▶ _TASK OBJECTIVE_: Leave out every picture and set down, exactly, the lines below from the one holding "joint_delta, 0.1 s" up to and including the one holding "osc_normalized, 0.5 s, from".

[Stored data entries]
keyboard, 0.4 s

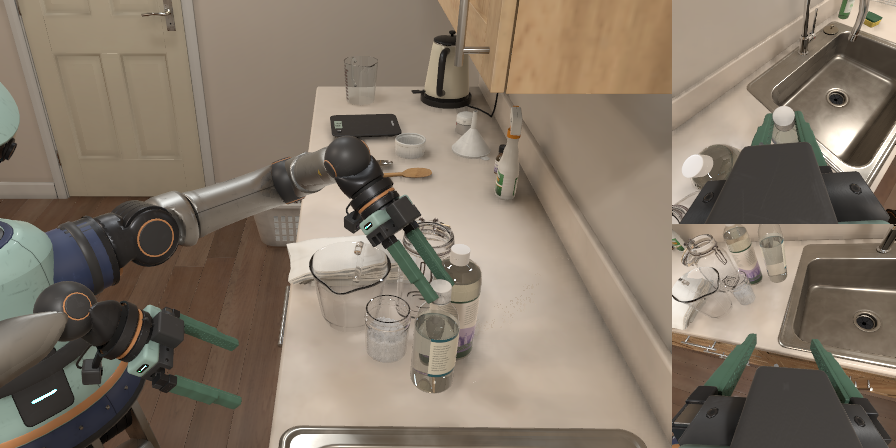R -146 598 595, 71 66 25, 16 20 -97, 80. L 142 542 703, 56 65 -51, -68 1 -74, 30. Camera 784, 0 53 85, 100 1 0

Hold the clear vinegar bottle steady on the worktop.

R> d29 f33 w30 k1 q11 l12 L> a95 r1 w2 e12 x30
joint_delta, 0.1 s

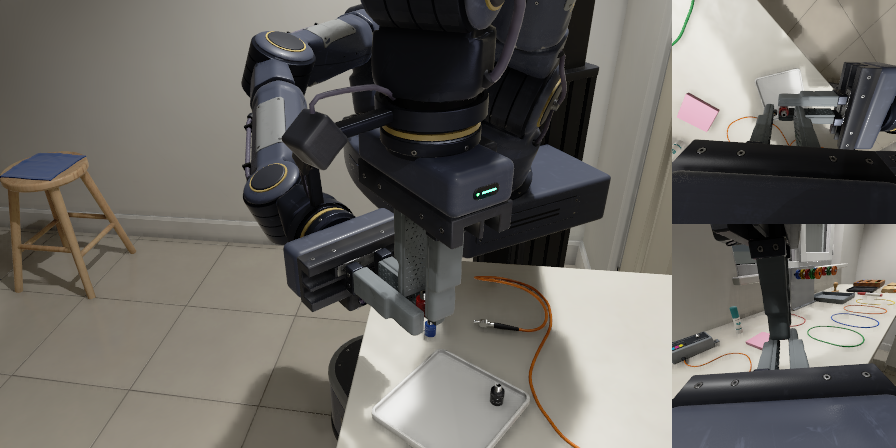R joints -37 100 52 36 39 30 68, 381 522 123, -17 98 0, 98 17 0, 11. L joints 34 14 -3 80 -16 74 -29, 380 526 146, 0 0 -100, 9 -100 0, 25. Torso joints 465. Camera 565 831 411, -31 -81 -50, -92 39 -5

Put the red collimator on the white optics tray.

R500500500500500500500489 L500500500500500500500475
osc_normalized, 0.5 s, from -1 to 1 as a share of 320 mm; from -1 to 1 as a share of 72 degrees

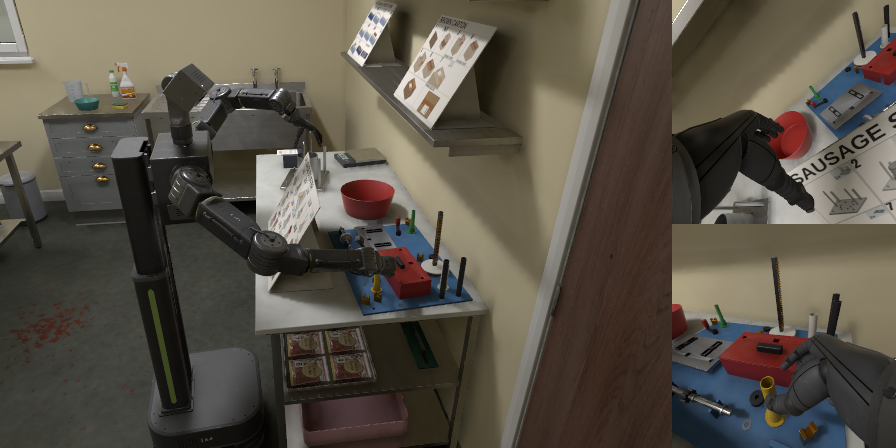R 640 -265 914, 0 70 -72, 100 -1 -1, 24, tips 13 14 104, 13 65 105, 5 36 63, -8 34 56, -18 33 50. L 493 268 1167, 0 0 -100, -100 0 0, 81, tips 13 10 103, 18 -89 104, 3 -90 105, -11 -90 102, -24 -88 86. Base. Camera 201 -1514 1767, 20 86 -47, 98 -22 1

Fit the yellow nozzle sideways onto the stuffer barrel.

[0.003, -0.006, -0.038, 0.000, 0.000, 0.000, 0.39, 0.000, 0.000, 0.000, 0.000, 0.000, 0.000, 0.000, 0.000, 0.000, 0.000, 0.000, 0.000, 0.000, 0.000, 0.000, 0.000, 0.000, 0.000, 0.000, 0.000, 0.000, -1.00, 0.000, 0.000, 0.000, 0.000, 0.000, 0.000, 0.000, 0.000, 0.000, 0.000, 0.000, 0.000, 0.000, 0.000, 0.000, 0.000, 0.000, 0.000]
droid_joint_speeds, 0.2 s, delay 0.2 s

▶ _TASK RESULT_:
joint_delta, 0.1 s

R joints -37 100 52 36 39 30 68, 381 522 123, -17 98 0, 98 17 0, 11. L joints 34 14 -3 80 -16 74 -29, 380 526 146, 0 0 -100, 9 -100 0, 25. Torso joints 465. Camera 565 831 411, -31 -81 -50, -92 39 -5

Put the red collimator on the white optics tray.

R500500500500500500500489 L500500500500500500500475
osc_normalized, 0.5 s, from -1 to 1 as a share of 320 mm; from -1 to 1 as a share of 72 degrees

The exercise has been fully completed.